U.S. Gas Glut Disappearing
U.S. natural gas prices have risen by a third since hitting a two-decade low in the first quarter, amid signs supply and demand are rebalancing and excess stocks left over from an unusually warm winter are being worked down.
The volume of gas in working storage hit a record 4.01 trillion cubic feet in November 2015 and is still at 3.18 trillion cubic feet, according to the U.S. Energy Information Administration (tmsnrt.rs/29AF787).
Gas stocks are 513 billion cubic feet (19 percent) higher than in the same week in 2015. But the build has shrunk steadily from a record 1.014 trillion cubic feet (69 percent) in March (tmsnrt.rs/29tgsGw).
In response to the earlier slide in prices, the number of rigs drilling for oil and gas across the United States has fallen to the lowest level since World War Two.
By the start of June 2016, there were just 82 rigs drilling for gas, down from over 300 in June 2014, according to services company Baker Hughes.
Output from the unusually productive wells drilled into the Marcellus and Utica shale formations underneath Pennsylvania and Ohio has continued to increase.
But output from older gas-producing states including Texas, Louisiana and Oklahoma has fallen sharply as drilling activity has dried up.
For the United States as a whole, there are no longer enough new oil and gas wells being drilled to replace declining gas output from old wells.
Gross withdrawals of gas from wells were down by nearly 2 percent in April 2016 compared with the same month in 2015 (tmsnrt.rs/29tgDSs).
At the same time, gas consumption is rising, with deliveries to industrial customers and electric power producers sharply up.
Cheap gas has accelerated the structural shift away from coal combustion in electricity production while encouraging the expansion of more gas-intensive industrial processes.
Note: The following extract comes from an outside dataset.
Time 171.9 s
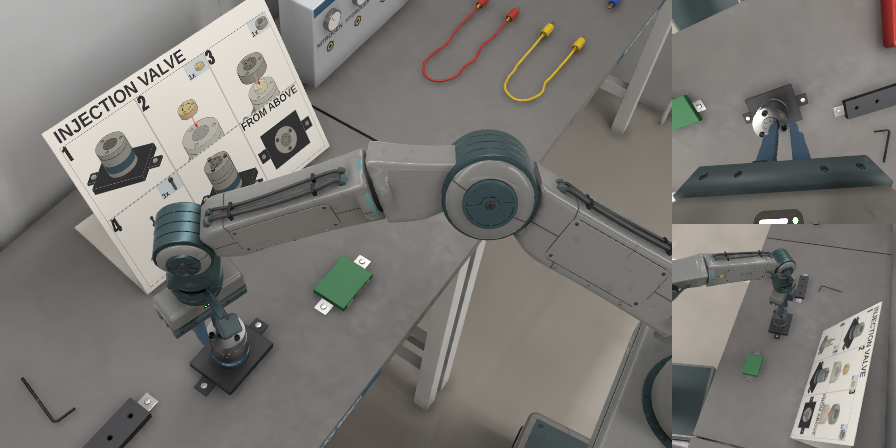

In the short term, the developing imbalance between production and consumption was masked by an unusually warm winter in 2015/16.
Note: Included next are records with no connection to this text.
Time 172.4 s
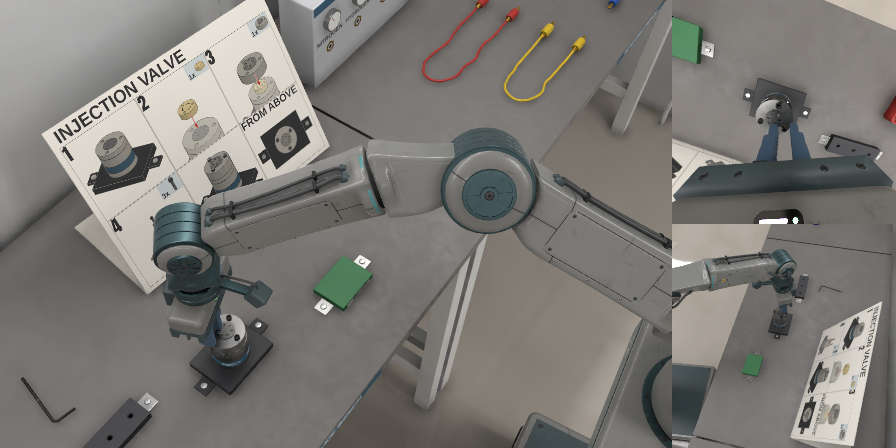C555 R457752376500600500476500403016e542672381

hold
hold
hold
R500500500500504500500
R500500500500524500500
Mild weather cut residential and commercial heating demand for gas and left the market carrying unusually high stocks by March 2016.
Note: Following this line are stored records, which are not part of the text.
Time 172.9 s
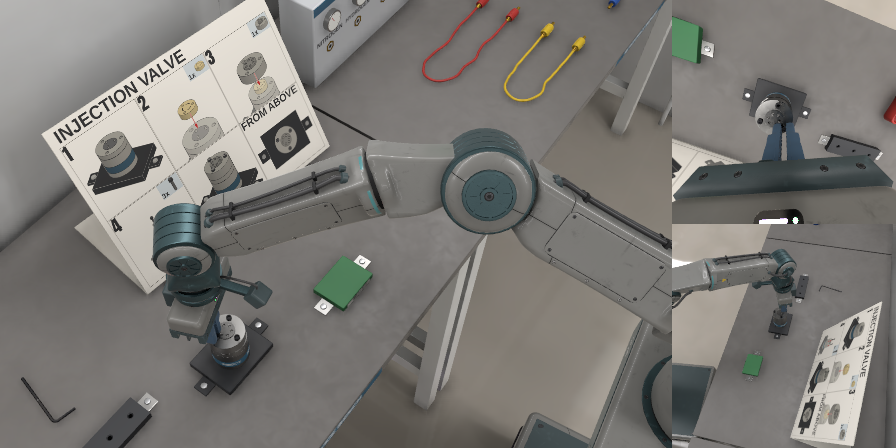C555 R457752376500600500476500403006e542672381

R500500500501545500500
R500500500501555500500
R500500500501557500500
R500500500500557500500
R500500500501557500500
But the mild weather was at least partially down to the presence of El Nino in the Pacific. As El Nino fades and is replaced by La Nina, the winter of 2016/17 will almost certainly be colder, boosting gas demand.
Declining output while consumption is increasing is clearly unsustainable. As President Richard Nixon’s chief economic advisor Herbert Stein wrote: “If something cannot go on forever, it will stop”.
In the medium term, there will have to be more oil and gas drilling to stabilize gas production and meet growing demand, and that requires higher prices for oil, gas and hydrocarbon liquids.
Futures prices are already anticipating a tighter supply-demand-stocks balance at the end of next winter. Futures prices for gas delivered in March 2017 have risen 31 percent from $2.50 to $3.28 per million British thermal units (tmsnrt.rs/29thaDE).
The rise in oil and gas prices over the last four months has sparked a small increase in the number of rigs drilling, though so far mostly targeting oil-rich rather than gas-rich formations.
But moving the market onto a more sustainable supply-demand-stocks trajectory will likely require the rise in oil and gas prices to be sustained and extended to support more drilling activity while curbing consumption growth and exports.